His cousin, Robert Saleeby, told him he was in Fred Saleeby’s longtime Red Swan Cafe on West Innes Street, where the post office now has a small branch, when Fred ran out of steak and offered a customer “Salisbury steak” instead, pepping up a largish hamburger patty with tomato sauce and seasonings.
“The fellow liked it,” Jeff says, “so Fred put it on the menu.”
And then we heard from Wendy Loveless of Statesville, who creates our www.salisburypost.com
Web page. She consulted a talk show host in O’Neill, Neb., who queried the “word detective.”
He’d thought the dish bore some connection to Salisbury, England, but the story is more complicated. It’s on the menu at high- and low-end spots.
The original Salisbury steak, according to the talk show host, was simply well-cooked plain hamburger “invented” in 1888 by Dr. James H. Salisbury, an English physician.
Dr. Salisbury believed well-cooked hamburger three times a day, with large glasses of very hot water, would cure almost any disease.
Salisbury steak would probably have faded away with the doctor except World War I inspired Britain and America to rename all things German.
Sauerkraut became “victory cabbage,” hamburgers (named after Hamburg, Germany) were “liberty sandwiches” and hamburger steak got a new name — “Salisbury steak.”
“Hamburger” and “sauerkraut” reappeared after the war, but “Salisbury steak” stuck.
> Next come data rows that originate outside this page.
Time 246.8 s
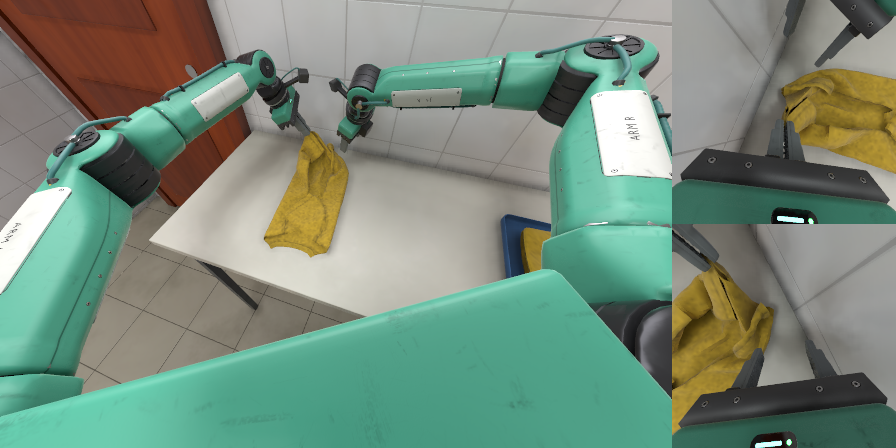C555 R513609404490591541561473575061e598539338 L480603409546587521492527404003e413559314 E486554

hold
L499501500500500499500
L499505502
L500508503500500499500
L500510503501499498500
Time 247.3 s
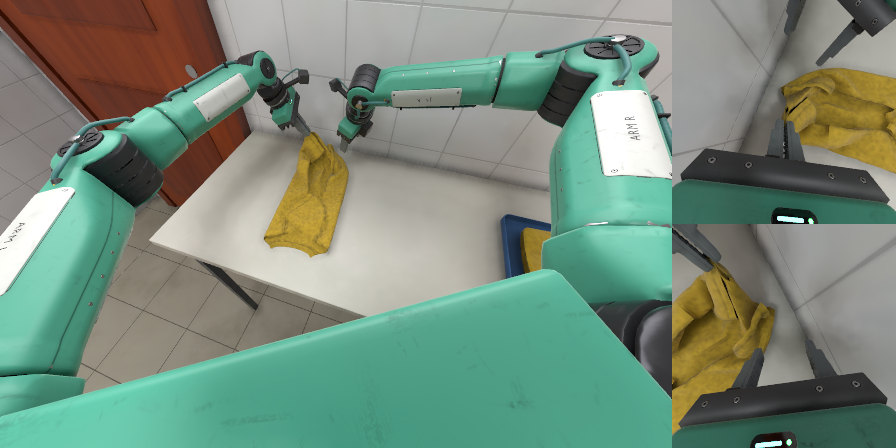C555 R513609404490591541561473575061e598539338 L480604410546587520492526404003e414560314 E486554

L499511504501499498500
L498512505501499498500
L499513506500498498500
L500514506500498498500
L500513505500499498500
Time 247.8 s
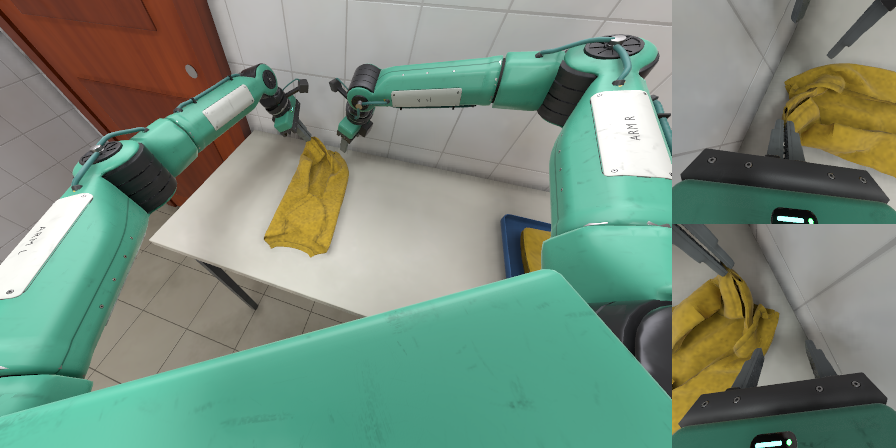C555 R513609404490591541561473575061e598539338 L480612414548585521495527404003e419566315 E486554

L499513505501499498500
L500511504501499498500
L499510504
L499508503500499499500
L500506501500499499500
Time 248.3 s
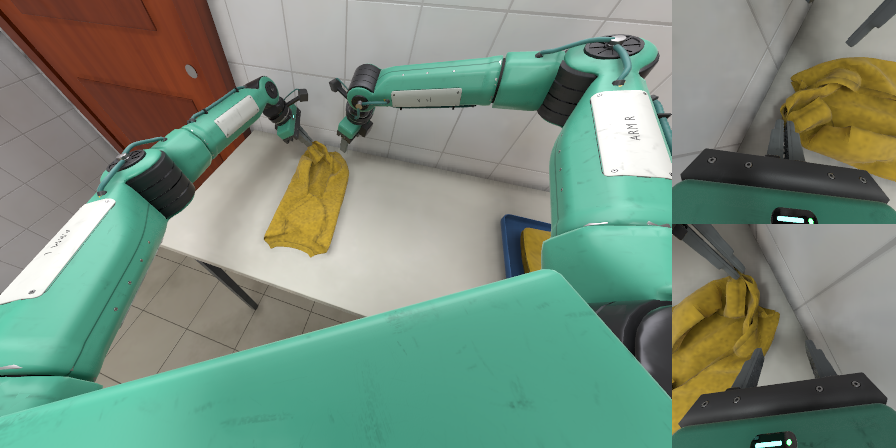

And when our guests from Salisbury, England, arrive next week, we’ll have to ask whether they eat “Salisbury steak.”
Meantime, Wendy added a P.S.
That Southern Railway chef catching sight of a Salisbury sign might be a legend, but, she added, a Southerner invented Worcestershire sauce.
He was the guy who finished his steak and then said, “Waitress, whas his here shaush?”